Recebemos mais um relato, dessa vez da Luciana Cominato. Publicamos com vários dias de atraso (já que o texto é sobre suas experiências do natal), mas continua sendo relevante durante todo o ano. Infelizmente, para várias pessoas trans*, muitas vezes ficamos isoladxs das companhias familiares, já que nem ao menos eles podem representar um espaço seguro para nós.
Ah,o Natal! Aquele Natal cheio de parentes, com avô, avó, tios e primos que a galera imagina só acontecia em S.Paulo na família do meu pai. Na família da minha mãe, ela era filha única e todos os irmãos dos meus avós exceto um não tinham tido filhos. Essa prima da minha mãe era filha única e também morava em S.Paulo. Então, eu lembro vagamente de um Natal lá, com 4 anos de idade e de uma viagem pra Recife pra passar o Natal lá com o irmão dele que tinha se mudado pra lá naquele ano quando eu tinha 5 anos.
Quando eu tava com 6 anos, minha avó por parte de pai faleceu e como meu pai tinha problemas de relacionamento com o pai dele e com as irmãs por causa de dinheiro, adeus Natais em S.Paulo e viagens nas férias pra lá.
Com isso, no resto da minha infância e adolescência o Natal passou a ser apenas com meus pais ,meus irmãos, minha avó materna – meu avô materno morreu quando eu tinha 8 anos - e com os tios e tias-avós que não tinham filhos. E acabava se resumindo à eu e meus irmãos brincando com os presentes e os adultos falando do passado.

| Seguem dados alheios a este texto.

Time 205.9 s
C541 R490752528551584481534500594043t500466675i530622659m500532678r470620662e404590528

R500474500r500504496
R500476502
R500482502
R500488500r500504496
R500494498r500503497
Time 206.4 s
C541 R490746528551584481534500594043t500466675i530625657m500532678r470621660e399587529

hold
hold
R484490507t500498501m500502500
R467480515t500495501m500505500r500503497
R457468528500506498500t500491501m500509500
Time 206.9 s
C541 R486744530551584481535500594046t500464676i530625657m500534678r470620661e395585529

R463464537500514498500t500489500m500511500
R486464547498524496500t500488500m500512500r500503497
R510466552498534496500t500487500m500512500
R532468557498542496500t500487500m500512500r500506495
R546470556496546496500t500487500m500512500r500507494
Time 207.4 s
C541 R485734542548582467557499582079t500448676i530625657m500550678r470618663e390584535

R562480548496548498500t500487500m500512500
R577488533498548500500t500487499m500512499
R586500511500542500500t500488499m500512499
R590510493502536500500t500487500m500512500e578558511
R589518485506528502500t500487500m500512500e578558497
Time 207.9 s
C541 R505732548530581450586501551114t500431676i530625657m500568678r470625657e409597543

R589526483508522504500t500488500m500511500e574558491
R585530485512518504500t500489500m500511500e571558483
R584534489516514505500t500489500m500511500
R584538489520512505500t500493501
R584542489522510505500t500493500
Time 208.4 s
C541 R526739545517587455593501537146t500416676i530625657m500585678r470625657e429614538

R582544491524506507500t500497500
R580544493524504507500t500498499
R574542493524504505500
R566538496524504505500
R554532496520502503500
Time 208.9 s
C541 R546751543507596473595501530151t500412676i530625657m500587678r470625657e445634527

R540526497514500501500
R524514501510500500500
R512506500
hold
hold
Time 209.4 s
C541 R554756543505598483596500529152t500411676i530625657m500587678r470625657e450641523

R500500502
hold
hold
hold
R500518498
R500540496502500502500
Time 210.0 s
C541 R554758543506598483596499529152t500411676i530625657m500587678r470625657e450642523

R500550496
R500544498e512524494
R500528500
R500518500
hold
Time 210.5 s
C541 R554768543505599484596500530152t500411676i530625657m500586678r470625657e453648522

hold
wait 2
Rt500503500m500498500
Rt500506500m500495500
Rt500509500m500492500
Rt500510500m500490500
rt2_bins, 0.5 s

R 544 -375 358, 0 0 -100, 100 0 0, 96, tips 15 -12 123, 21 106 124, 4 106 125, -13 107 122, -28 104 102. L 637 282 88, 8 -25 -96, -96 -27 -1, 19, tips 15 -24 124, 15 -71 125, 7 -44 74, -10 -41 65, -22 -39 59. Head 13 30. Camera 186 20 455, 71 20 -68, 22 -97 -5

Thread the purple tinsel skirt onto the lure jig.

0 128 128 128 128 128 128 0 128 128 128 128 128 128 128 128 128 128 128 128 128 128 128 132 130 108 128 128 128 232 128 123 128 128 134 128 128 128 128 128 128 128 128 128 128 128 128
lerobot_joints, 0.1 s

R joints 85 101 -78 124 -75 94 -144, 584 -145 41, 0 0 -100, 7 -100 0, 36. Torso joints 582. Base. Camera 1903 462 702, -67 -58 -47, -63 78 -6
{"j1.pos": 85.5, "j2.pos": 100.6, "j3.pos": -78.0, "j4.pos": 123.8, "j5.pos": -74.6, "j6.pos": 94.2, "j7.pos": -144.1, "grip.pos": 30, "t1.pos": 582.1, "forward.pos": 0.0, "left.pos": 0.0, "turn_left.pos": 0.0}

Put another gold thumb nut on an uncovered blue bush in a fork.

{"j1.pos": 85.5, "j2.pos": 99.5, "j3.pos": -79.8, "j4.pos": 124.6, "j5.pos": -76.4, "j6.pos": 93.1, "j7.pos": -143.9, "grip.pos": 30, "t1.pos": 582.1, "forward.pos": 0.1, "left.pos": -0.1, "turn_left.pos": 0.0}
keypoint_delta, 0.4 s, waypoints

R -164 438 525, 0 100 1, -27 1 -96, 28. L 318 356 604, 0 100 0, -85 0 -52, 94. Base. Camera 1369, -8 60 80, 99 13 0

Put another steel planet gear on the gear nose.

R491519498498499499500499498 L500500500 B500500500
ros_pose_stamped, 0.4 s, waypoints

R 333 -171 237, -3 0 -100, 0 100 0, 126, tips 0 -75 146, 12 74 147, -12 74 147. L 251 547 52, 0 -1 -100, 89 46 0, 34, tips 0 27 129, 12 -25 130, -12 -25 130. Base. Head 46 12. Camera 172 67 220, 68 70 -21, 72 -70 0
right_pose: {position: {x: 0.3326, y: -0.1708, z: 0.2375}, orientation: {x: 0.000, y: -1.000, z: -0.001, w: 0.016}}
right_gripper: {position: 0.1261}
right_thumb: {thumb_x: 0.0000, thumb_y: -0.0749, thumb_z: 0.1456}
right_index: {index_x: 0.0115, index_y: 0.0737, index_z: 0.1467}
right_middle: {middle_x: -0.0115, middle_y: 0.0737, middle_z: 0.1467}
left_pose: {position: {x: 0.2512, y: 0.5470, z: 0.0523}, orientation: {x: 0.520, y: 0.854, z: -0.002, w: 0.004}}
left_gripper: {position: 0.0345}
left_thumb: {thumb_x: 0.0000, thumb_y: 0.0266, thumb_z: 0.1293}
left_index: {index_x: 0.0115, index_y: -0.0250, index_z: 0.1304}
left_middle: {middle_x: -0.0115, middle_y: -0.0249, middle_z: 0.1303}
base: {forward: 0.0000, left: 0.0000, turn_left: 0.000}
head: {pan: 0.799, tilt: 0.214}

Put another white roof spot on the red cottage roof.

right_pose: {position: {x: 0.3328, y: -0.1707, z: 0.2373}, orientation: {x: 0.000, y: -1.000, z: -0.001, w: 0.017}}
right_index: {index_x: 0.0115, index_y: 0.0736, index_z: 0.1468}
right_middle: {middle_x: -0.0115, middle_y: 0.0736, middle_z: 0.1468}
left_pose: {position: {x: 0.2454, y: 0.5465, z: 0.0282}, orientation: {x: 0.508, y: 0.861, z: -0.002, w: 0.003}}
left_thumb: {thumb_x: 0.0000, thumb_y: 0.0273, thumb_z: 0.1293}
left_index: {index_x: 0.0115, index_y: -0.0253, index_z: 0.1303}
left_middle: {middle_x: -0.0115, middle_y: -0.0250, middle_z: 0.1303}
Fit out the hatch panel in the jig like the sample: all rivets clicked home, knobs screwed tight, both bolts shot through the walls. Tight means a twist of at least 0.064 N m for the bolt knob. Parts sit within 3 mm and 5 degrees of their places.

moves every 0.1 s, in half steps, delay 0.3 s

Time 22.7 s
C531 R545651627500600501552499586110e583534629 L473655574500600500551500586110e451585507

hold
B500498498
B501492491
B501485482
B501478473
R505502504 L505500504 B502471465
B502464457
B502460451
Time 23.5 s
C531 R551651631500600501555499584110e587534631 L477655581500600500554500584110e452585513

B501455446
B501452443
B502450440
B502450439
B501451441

Mas esse Natal também acabou, meus pais se separaram, o dinheiro foi com ele, a ceia ficou menos farta e dos dois tios-avós que restavam, um morreu e a outra foi se isolar em Queimados e não deu o endereço nem pra minha mãe, nem pra minha avó e nem pra viúva do meu tio-avô (e que passou a passar os Natais com os parentes dela).
Mais um tempo passa e minha mãe que já tinha crises de asma e tosse forte acaba morrendo inesperadamente pra gente, porque na verdade ela já tinha algo e não queria contar nem ir no médico pra não ter que largar o cigarro. E com isso, acabaram-se os Natais na minha casa e só teve um ano que passaram os 3 irmãos e minha avó no mesmo lugar. Que por coincidência foi meu último Natal.
Minha irmã casou e mudou de cidade, minha transexualidade passou a ser conhecida pelo resto da família, todos os outros passaram a ter Natais alternativos com as famílias dos maridos e esposas e eu e minha avó ficamos sem lugares por ser trans e ela por não poder viajar sozinha e ninguém querer viajar 12 horas pra pegá-la e mais 12 horas pra trazê-la de volta.
E perdeu o sentido tentar fazer ceia de Natal só pra duas, ainda mais que só servia pra fazê-la lembrar de todo mundo que tava longe ou que já tinha morrido. Como ela foi ficando cada vez mais esquecida, teve um ano que ela passou o mês inteiro reclamando do Natal, que ninguém ligava pra ela e pegou mania de querer rabanada todo dia – e todo dia eu tinha que ir na padaria comprar uma ou duas pelo menos(e assim eu enjoei de rabanada, que eu amava quando era criança).Aproveitando que fora da época do Natal não era todo dia que tinha rabanada, fui conseguindo trocar a rabanada por pão doce até que ela deixou de cobrar rabanada.
E no ano passado ela morreu, com 94 anos, depois de 7 anos que fiquei só eu e ela. Ano passado fiquei sozinha no Natal e acho que nem senti muito porque foi um alívio não ter ninguém reclamando que foi abandonada por todo mundo. Esse ano, faltam só 2 dias pro Natal e tudo indica que vou ficar sozinha de novo, por que o único convite que surgiu eu não tenho grana pra viajar.
Pelo menos é melhor do que ir por obrigação pra casa de parentes que estão visivelmente incomodados com a sua presença, mesmo com você de camiseta, calça jeans e all star; fazendo esforço zero pra te tratar pelo nome e pelo gênero certos e ainda cobrando por que você ainda não tem um emprego, que você é doida por ir procurar um emprego vestida de mulher e outras coisas “lindas” comuns na relação entre pessoas trans* e parentes não tão receptivos.